Hans, Nath is right.  There is Starfleet Command (SFC; SFC2; SFC2:OP) that has a lot of the functionality you're talking about.  In fact, it features a persistent-universe (customizable by server) campaign, complete with a strat model.  Players start out as Lt. Commanders with some small ship and gain prestige.  When new ships come out of the shipyard, players have to bid on them.
Anyway, you move from sector to sector, battling the enemies (of the Federation, the Klingon Empire, the ROmulans, the Gorn, and so on), investigating shipwrecks, scanning planets, or whatever (Evidently you can write your own missions).  The enemies can be human or AI.

The problem is, as Nath pointed out, it gets boring really quick.  Much of this is due to the design limitations of the game.

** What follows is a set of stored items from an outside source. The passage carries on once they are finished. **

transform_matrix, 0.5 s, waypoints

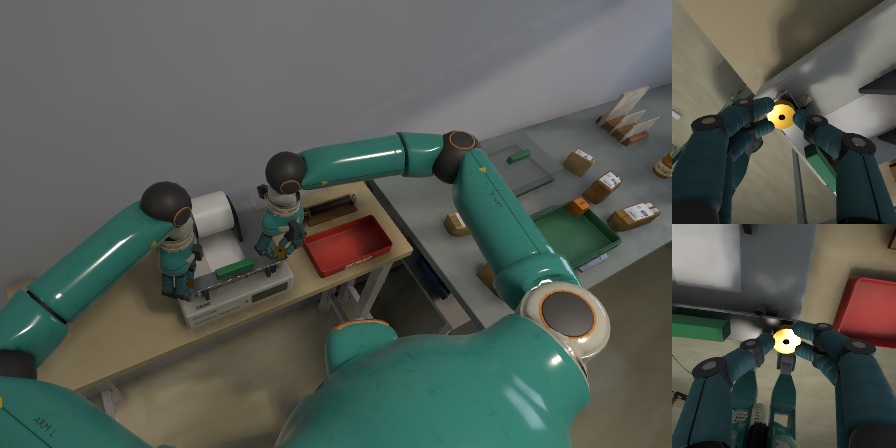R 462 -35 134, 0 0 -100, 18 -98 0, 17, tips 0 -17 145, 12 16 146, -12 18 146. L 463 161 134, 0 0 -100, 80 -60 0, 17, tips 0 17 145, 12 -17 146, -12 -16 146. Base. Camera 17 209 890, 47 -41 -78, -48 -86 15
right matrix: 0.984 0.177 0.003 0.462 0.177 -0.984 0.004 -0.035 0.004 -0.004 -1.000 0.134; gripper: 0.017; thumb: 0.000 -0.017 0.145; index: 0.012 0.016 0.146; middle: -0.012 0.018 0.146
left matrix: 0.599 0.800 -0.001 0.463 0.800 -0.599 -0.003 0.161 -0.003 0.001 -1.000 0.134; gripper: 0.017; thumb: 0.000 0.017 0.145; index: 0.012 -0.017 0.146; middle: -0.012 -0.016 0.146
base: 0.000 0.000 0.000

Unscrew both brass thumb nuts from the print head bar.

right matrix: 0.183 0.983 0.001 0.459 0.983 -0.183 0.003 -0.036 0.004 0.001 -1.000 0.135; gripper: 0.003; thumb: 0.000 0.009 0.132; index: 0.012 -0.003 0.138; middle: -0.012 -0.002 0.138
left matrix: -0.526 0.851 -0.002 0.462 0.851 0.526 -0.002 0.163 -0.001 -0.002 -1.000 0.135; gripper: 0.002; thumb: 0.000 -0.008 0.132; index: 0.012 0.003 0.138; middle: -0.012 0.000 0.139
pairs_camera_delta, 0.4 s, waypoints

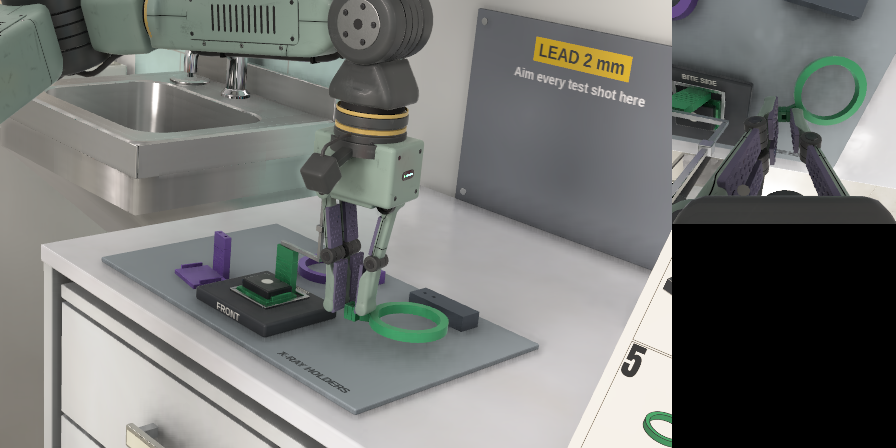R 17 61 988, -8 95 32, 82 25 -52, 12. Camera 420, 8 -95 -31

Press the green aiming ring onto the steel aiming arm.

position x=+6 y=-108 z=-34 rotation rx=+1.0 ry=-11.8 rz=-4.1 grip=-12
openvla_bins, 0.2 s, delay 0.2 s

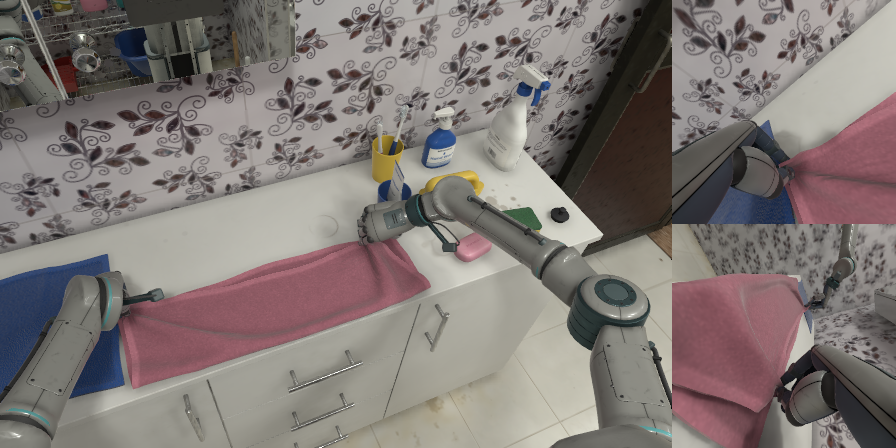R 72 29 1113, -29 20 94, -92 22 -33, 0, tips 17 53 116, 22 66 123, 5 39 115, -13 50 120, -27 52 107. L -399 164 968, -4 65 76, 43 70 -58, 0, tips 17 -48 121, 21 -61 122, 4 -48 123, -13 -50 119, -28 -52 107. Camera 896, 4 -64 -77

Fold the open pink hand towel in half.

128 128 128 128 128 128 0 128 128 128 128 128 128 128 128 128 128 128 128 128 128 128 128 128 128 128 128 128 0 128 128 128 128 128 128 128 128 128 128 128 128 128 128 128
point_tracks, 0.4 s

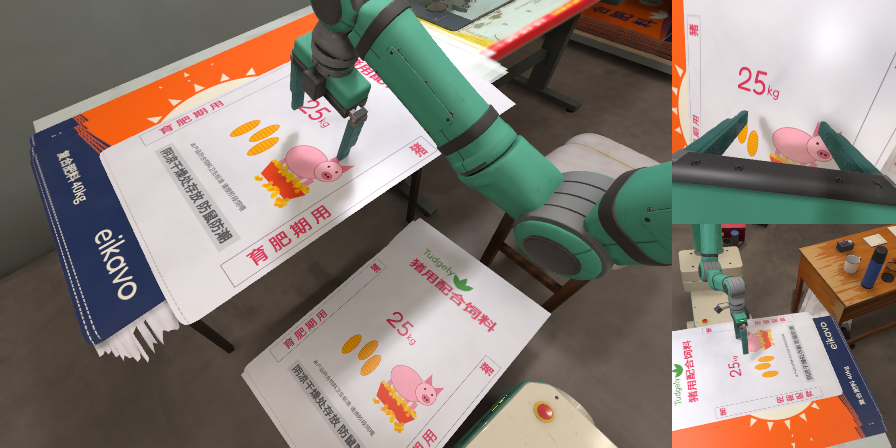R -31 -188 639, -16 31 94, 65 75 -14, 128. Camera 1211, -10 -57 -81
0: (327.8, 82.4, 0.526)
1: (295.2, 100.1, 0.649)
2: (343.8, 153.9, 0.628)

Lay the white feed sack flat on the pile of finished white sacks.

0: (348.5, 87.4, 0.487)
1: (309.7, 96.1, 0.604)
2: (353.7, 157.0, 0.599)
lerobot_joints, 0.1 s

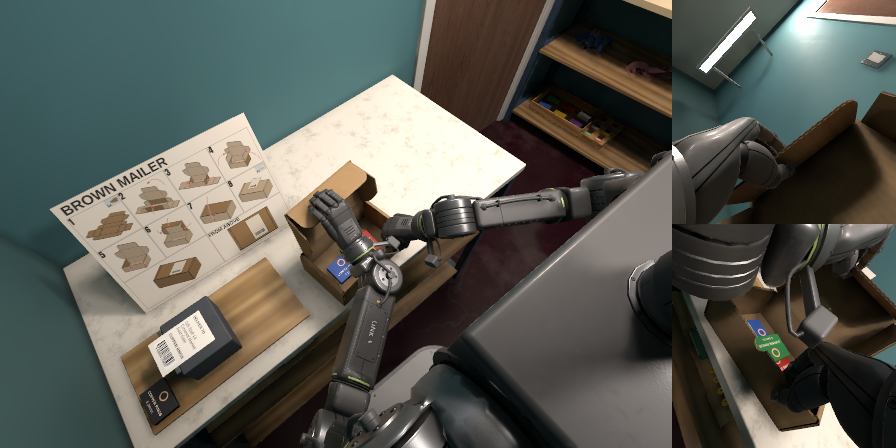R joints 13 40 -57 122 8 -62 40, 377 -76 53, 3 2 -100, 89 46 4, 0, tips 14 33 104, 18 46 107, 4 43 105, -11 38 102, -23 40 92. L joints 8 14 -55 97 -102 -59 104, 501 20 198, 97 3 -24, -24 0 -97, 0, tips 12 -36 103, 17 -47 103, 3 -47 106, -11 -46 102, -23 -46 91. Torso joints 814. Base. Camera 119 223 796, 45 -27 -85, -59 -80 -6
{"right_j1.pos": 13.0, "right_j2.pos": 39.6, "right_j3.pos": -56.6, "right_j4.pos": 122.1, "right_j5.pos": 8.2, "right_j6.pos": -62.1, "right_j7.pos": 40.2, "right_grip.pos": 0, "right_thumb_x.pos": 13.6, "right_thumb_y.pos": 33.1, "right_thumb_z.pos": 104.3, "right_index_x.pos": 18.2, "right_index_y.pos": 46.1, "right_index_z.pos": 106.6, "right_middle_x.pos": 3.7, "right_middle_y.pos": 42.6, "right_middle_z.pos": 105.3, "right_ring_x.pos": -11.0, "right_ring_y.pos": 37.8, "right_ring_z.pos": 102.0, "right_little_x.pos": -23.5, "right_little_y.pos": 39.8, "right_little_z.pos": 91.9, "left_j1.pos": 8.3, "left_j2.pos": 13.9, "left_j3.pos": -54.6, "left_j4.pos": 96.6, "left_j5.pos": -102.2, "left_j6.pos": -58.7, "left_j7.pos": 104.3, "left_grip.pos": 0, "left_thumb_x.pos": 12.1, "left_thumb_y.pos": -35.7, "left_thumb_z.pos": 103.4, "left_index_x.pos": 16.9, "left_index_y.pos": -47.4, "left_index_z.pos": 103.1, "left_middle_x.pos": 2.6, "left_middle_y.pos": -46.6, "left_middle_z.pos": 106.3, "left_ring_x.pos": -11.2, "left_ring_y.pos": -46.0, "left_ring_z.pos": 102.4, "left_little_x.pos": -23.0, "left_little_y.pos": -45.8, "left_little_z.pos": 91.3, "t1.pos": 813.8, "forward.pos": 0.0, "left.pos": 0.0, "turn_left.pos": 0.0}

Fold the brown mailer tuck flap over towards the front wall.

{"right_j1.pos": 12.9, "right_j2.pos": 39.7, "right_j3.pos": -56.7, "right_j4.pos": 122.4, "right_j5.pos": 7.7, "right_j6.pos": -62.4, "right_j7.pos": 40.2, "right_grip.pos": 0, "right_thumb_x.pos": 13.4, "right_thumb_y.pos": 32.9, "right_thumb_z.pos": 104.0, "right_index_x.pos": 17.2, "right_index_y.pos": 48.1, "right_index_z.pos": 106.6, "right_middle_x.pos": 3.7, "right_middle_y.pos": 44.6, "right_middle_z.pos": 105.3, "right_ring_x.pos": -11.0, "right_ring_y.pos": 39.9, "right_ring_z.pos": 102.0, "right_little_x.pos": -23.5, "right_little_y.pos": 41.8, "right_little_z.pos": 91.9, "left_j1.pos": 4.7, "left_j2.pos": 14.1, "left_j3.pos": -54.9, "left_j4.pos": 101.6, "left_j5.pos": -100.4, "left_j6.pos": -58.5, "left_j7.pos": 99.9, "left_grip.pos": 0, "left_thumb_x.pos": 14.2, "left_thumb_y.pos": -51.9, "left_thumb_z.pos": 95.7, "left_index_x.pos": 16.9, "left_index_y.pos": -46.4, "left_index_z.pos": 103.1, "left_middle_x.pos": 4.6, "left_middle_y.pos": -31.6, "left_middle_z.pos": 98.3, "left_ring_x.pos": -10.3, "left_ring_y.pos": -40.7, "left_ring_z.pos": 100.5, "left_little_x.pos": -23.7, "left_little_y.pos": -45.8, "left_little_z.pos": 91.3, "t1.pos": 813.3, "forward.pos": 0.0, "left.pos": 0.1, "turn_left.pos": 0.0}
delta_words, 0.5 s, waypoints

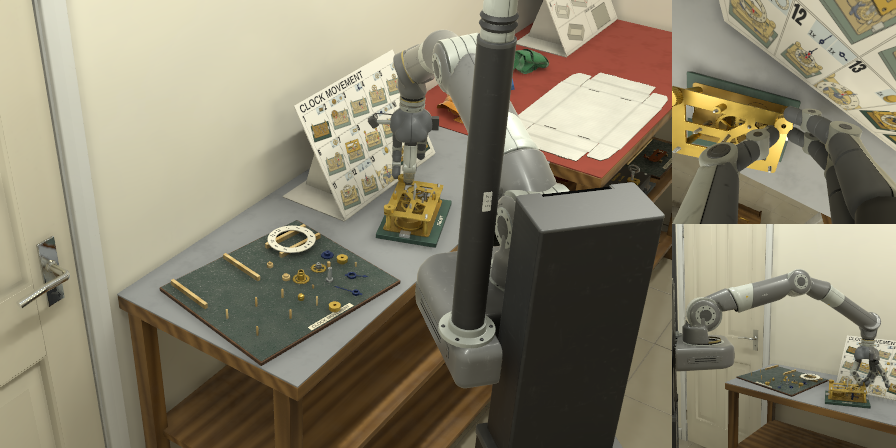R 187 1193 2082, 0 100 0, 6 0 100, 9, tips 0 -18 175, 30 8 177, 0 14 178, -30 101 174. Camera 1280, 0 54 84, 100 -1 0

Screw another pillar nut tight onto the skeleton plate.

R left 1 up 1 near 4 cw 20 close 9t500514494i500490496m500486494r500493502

SFC is a painfully (not to be confused with painstakingly, which it is too, come to think of it) direct copy of an old, grease-pencil and hex-map game called "Star Fleet Battles", originally published in 1976 or so, and continuously updated.
SFB took as its inspiration the original TV series (and gasp, even the cartoon), but very quickly adapted to include the stuff from the movies.  The SFC graphics are heavily influenced by the movies.
The game is played in two dimensions (you get 3-D perspectives, but the ships bank and yaw; they never pitch. This certainly makes it a little odd, but since it is true to SFB, it allows them to use the boatload of ships designed and playtested over the past generation.
It's also hampered by the SFB campaign system, which was all about blowin' stuff up.
Oh yeah, and the "Dynaverse" MMP system, while cool in concept and flexibly scripted, doesn't offer enough variation for people to get hooked.  In the end, it comes back to the same sort of combat.
And finally, each individual battle/mission can only have 6 human players in it.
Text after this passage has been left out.